Julia e Irene
Qué regalo esas sangres teatrales que no dejan de bullir y de seguir latiendo. Y de crecer, renovadas
Hará un par de semanas veía en el Poliorama barcelonés Cartas de amor,de A. R. Gurney, que se me escapó en su estreno madrileño, y donde brillan Julia Gutiérrez Caba y Miguel Rellán. Mejor no pueden servirse esos personajes que parecen dibujados por Scott Fitzgerald, condenados a adorarse y desencontrarse, que viajan desde la infancia a la vejez, y fue en el tramo adolescente donde brotó el pálpito, el vertiginoso espejo: veía y escuchaba a la gran Julia encarnando a la veinteañera Melisa Gardner, y de pronto me pareció estar viendo y escuchando a su sobrina nieta, la no menos espléndida Irene Escolar.
¡Qué viajes más portentosos tiene el teatro! Escribo “Julia e Irene” y desde luego que muchos pensarán en la añorada Irene Gutiérrez Caba, porque ese, claro está, es el nexo manifiesto, y porque ambas tenían, a mi entender, una mirada esencialmente poética sobre la realidad, más sonriente en Julia, más melancólica en Irene, pero en el Poliorama viajé también hasta un mediodía de verano, en el parador de Almagro: comía con Julia y con Irene Escolar, tía abuela y sobrina nieta, y las vi entonces y las veo ahora como si fueran madre e hija, o mejor, como hermanas en otro universo.

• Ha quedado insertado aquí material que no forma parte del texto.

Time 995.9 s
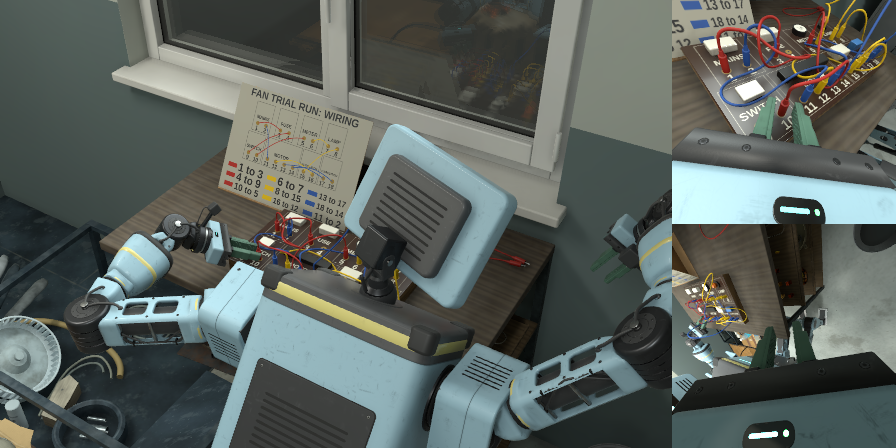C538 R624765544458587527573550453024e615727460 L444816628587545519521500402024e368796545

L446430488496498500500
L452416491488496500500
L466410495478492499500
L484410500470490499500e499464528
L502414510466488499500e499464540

La otra noche repesqué Nunca pasa nada, del año 63, que para mí sigue siendo la mejor película de Bardem. Una coproducción, dos parejas: Antonio Casas y Julia Gutiérrez Caba, Jean-Pierre Cassel y Corinne Marchand. Los cuatro están estupendos, la mirada oscura de Casas, un actor hoy injustamente olvidado, como tantos otros; la rubia alegría prisionera de Marchand y un Cassel muy cercano a Manuel Galiana, pero no puedes quitar los ojos (búsquenla, hagan la prueba) del extraordinario trabajo de Julia Gutiérrez Caba: elegancia de rostro y de gestualidad, extrema delicadeza de sentimientos.
Me maravilló de nuevo la quietud de su pesadumbre en esa ciudad de provincias, su reflorecimiento ante los poemas de Cassel, su desgarro y su fuerza cuando estalla, en un travelling inolvidable, por el engaño de Casas y la hartura de todo.
Y volví a sentir el vínculo con Irene Escolar, el lado soñador y rebelde de ambas, los personajes semejantes: el amor que da lealtad a quien no lo merece en su admirable reina Juana en la serie Isabel, y la tarde de otoño en que sacudió levemente la hermosa cabeza y dijo “¡Cuánta soledad!” con una mezcla de pasmo y pena, apiadándose, comprensiva, ante una de tantas sinsorgadas dicha o puesta por escrito.
Mañana, Irene Escolar estrena en el Pavón Kamikaze, mano a mano con José Luis Torrijo, a las órdenes de Carlota Ferrer, el feroz y trágico Blackbird de David Harrower. Tengo muchas ganas de verla, y de poder repescar pronto su espectáculo sobre Lorca, que también nació en el Pavón, y sé que volveré a viajar, que la veré a ella, y en ella las improntas de Irene, de Julia, de Emilio. Qué regalo esas sangres que no dejan de bullir y de encontrarse, de seguir latiendo. Y de crecer, renovadas.